String.format in Java has weird rounding by default

I was participating in one of our Android projects, and while testing I discovered, that our program acted weird — app displayed one value, but acted like the value was different. The value was 1.45, and our Java Android app displayed 1.4 instead of 1.5.

The source looked something like:
double d = 1.45;
String val = String.format(Locale.US, "%.1f", d) + "%";

I am still a beginner in Java, and at first I believed, that String.format rounds down by default. This was till I saw, that value 1.55 is rounded up by default.

Digging into Java documentation I found, that String.format uses RoundingMode HALF_EVEN by default:

Rounding mode to round towards the “nearest neighbor” unless both neighbors are equidistant, in which case, round towards the even neighbor. Behaves as for RoundingMode.HALF_UP if the digit to the left of the discarded fraction is odd; behaves as for RoundingMode.HALF_DOWN if it’s even. Note that this is the rounding mode that statistically minimizes cumulative error when applied repeatedly over a sequence of calculations. It is sometimes known as “Banker’s rounding,” and is chiefly used in the USA. This rounding mode is analogous to the rounding policy used for float and double arithmetic in Java.
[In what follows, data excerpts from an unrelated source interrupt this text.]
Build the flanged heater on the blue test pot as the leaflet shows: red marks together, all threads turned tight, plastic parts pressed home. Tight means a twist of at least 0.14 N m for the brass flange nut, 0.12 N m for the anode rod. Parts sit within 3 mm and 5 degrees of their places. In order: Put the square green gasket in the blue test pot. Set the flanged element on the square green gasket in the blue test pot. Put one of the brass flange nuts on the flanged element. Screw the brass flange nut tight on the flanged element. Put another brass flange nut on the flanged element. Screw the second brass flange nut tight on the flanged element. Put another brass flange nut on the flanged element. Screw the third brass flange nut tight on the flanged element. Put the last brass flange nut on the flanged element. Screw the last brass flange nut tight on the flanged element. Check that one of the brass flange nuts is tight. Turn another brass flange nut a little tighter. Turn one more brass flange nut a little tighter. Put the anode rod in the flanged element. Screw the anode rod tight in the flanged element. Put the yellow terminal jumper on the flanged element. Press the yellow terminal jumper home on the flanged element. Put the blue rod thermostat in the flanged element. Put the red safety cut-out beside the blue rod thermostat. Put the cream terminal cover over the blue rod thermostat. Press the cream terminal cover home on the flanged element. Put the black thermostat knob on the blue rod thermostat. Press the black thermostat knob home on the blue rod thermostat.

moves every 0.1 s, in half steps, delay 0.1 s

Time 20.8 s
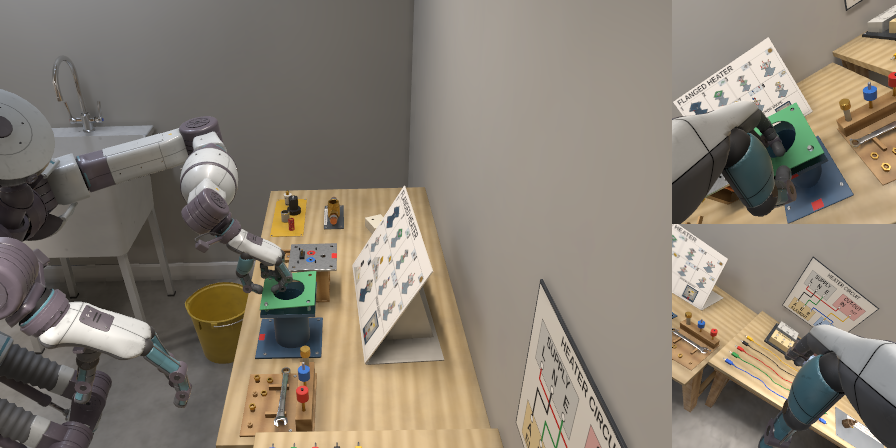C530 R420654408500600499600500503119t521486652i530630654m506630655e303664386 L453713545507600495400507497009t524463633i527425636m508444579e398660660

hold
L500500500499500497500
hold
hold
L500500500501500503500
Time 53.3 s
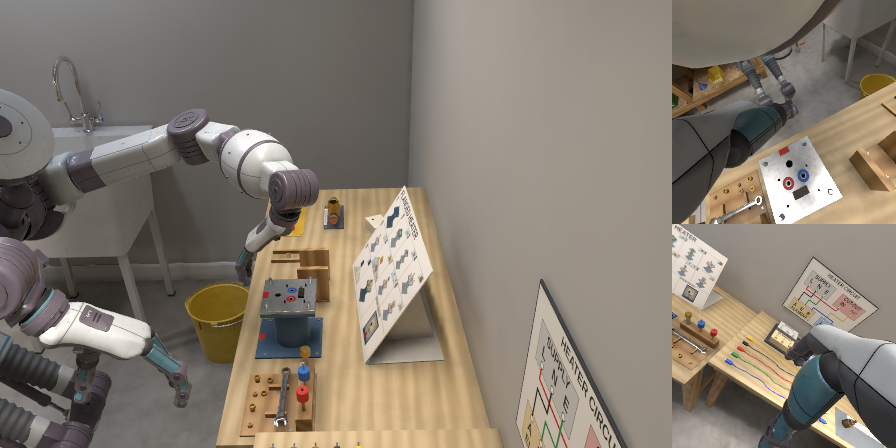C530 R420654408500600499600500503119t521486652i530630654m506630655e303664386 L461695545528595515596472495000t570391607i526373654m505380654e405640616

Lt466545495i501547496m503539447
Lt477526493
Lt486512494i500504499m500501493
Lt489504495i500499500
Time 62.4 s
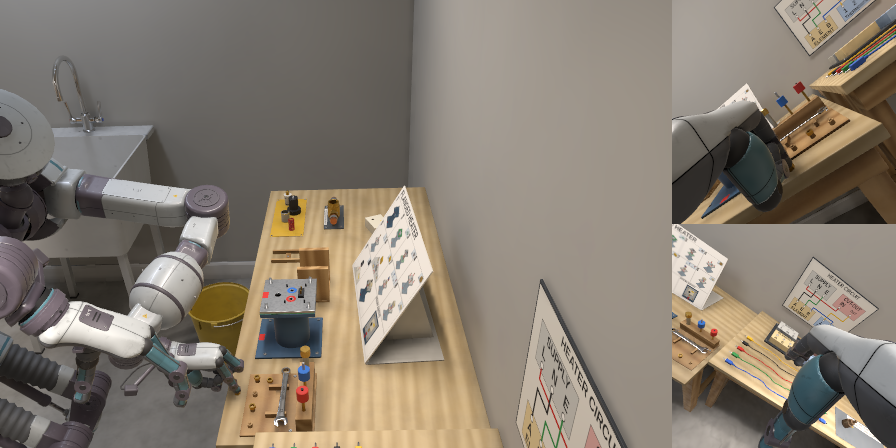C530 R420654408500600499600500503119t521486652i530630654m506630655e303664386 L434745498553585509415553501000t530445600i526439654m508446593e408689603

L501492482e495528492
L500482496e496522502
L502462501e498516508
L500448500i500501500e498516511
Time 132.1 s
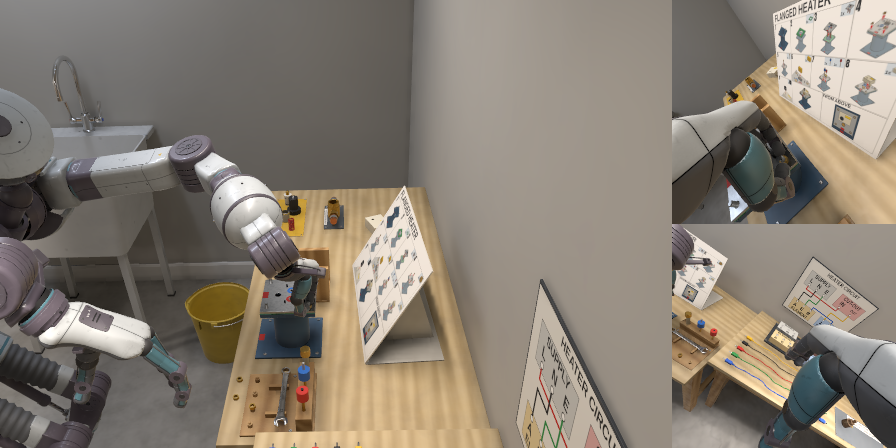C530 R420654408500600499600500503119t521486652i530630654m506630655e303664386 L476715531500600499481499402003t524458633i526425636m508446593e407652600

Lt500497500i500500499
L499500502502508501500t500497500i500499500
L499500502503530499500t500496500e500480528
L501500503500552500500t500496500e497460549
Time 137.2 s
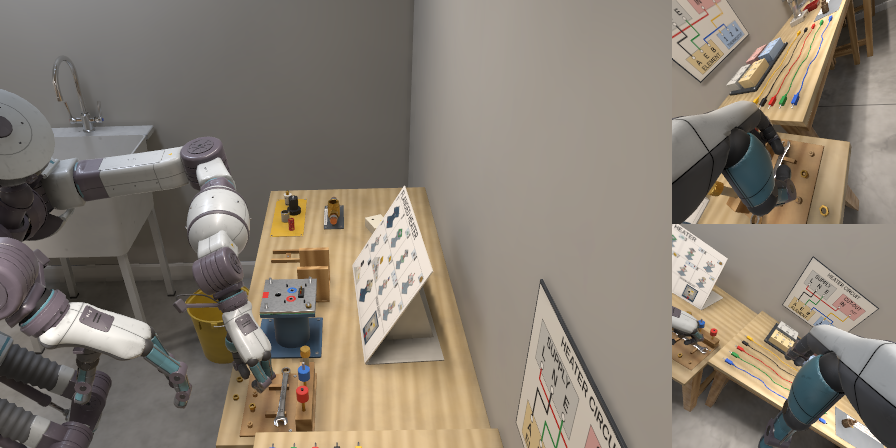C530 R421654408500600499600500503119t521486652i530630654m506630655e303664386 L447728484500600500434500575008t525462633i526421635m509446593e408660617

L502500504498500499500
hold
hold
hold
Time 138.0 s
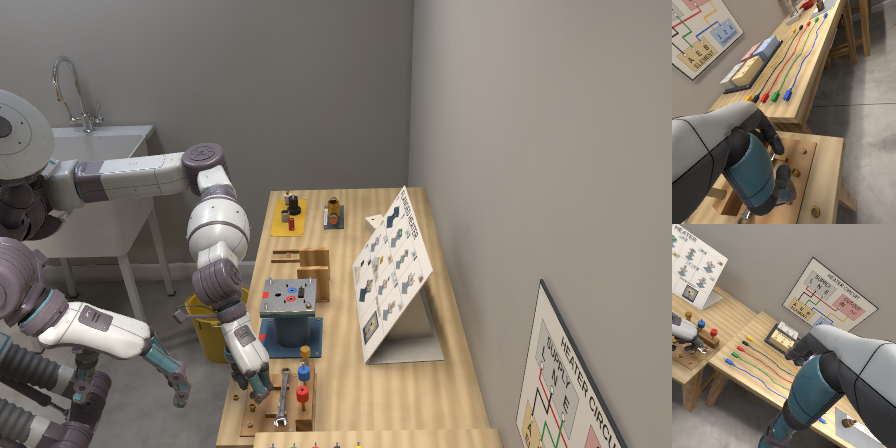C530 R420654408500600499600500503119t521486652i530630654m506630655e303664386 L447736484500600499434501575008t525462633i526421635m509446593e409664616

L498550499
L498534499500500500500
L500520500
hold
http://docs.oracle.com/javase/6/docs/api/java/math/RoundingMode.html

Of course other beginners are also discovering this Java Rounding.

Unfortunately Android does not support setRoundingMode, so currently using the following workaround:
double d = (double)Math.round(((double)percents) * 10f) / 10f;
String val = String.format(Locale.US, "%.1f", d) + "%";

One reply on “String.format in Java has weird rounding by default”

  1. Rounding mode to round towards zero. Never increments the digit prior to a discarded fraction (i.e., truncates). Note that this rounding mode never increases the magnitude of the calculated value.